Holcomb also acknowledged the impact of the COVID-19 pandemic on the state, pointing out that the number of Hoosiers who have died of the coronavirus is greater than the population of cities like Crawfordsville and Jasper.

He thanked health care workers, school staff and Health Department officials and said he wanted to implore or “even beg” people who have not been vaccinated against COVID-19 to protect public safety by getting the shots.

“Hoosiers have proven throughout the pandemic that they are resilient and have a spirit that can’t be broken,” Holcomb said. “It’s the foundation of who we are and what we strive to be and together we can build an even better Indiana.”

Cherry said he still believes it is an individual choice whether or not to get the COVID-19 vaccine, but understands why Holcomb placed such a strong emphasis on the message.

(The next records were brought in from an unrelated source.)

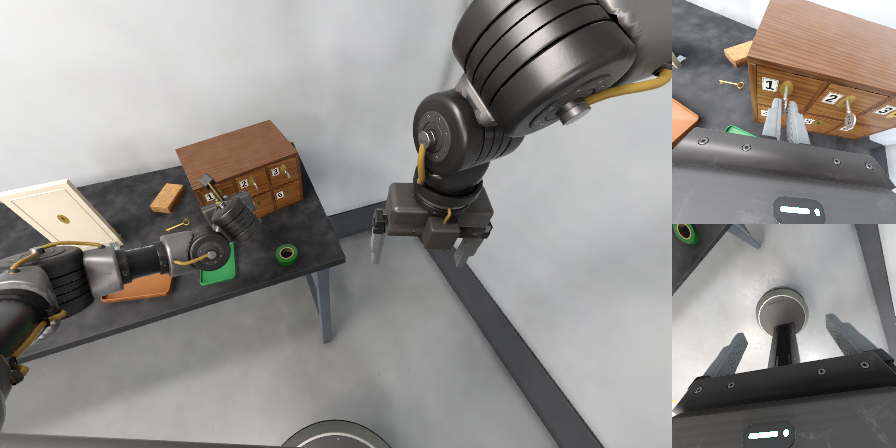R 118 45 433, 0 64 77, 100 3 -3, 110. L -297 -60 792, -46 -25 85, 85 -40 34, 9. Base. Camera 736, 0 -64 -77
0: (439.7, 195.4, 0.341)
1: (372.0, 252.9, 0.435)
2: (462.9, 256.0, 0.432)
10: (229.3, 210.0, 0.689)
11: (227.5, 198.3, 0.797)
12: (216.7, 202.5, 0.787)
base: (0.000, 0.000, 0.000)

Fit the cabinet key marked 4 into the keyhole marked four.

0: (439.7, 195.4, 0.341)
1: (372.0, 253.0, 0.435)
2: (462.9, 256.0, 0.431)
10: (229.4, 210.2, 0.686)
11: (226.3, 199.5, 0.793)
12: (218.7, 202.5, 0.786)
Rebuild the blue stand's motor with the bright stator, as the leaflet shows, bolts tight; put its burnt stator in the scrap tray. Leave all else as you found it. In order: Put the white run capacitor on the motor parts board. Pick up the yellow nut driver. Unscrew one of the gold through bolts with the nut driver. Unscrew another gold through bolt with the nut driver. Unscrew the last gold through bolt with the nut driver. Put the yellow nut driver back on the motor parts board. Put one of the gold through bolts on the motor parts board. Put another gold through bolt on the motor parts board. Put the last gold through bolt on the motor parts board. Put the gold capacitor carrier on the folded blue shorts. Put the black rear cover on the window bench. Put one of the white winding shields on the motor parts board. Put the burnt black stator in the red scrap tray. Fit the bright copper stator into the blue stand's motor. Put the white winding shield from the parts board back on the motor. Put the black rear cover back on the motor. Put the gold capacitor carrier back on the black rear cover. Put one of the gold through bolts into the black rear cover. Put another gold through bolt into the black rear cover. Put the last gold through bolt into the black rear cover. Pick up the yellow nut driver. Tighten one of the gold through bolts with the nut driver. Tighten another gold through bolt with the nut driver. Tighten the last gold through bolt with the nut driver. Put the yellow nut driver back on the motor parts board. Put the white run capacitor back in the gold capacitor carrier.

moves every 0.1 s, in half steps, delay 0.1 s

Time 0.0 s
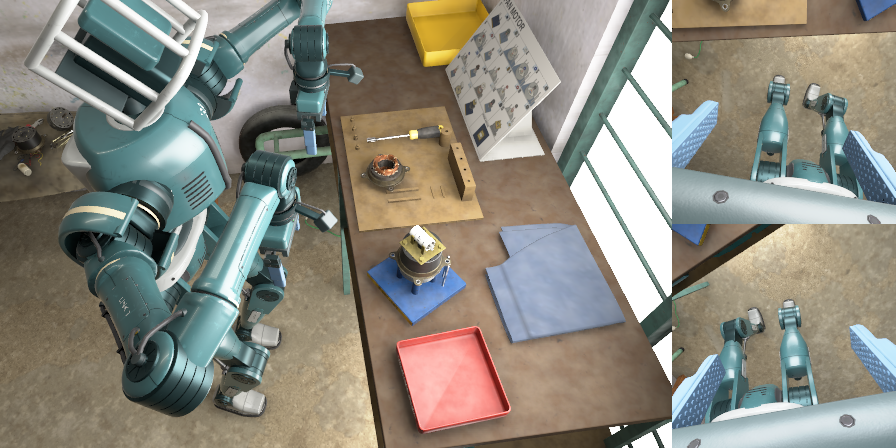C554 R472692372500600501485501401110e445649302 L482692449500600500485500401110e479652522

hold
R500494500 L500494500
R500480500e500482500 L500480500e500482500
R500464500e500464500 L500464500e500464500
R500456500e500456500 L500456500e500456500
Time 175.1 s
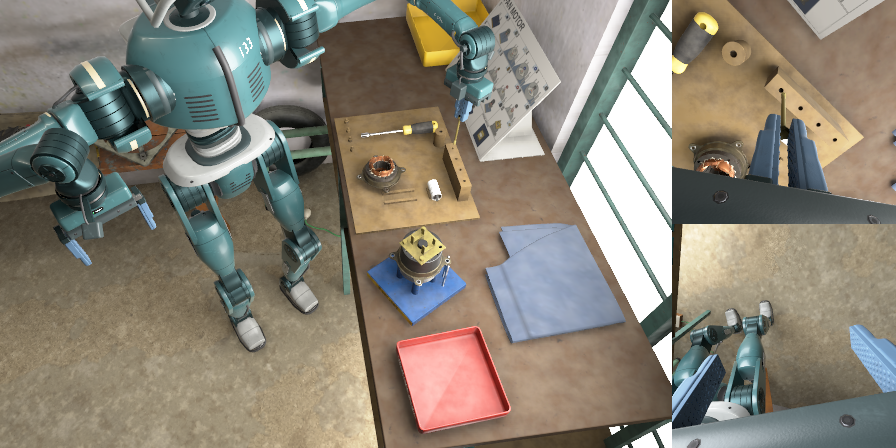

“You have to talk about it,” Cherry said. “…Nineteen thousand is too many. One is too many.”

Democratic reactions

House Democratic leader Phil GiaQuinta said in a statement released Wednesday that he appreciated many aspects of Holcomb’s speech.

“Governor Holcomb’s address was a stark contrast from his colleagues in the legislature,” GiaQuinta, D-Fort Wayne, said. “I appreciate his willingness to focus on issues important to Hoosiers, not political games and divisive, hyper-partisan agendas.”

GiaQuinta added that he believes the state should be making critical financial investments now to help improve Indiana’s quality-of-life metrics, not waiting another year for the next budget session of the legislature.

Indiana Democratic Party chair Mike Schmuhl said in a statement that the state’s economic success in the past year should be attributed not to Holcomb’s policies, but to federal investments under President Joe Biden that have funded raises for teachers, the state’s READI grant program, and more.

“Hoosiers everywhere are also hurting tonight, because they are experiencing the consequences of the Indiana Republicans’ long-game effort to discredit COVID-19. Between the constant dismissal of the life-saving vaccine to questioning the state’s figures on cases, hospitalizations, and even deaths — Republicans have shown that their effort to score political points comes before the public health of Hoosiers,” Schmuhl said.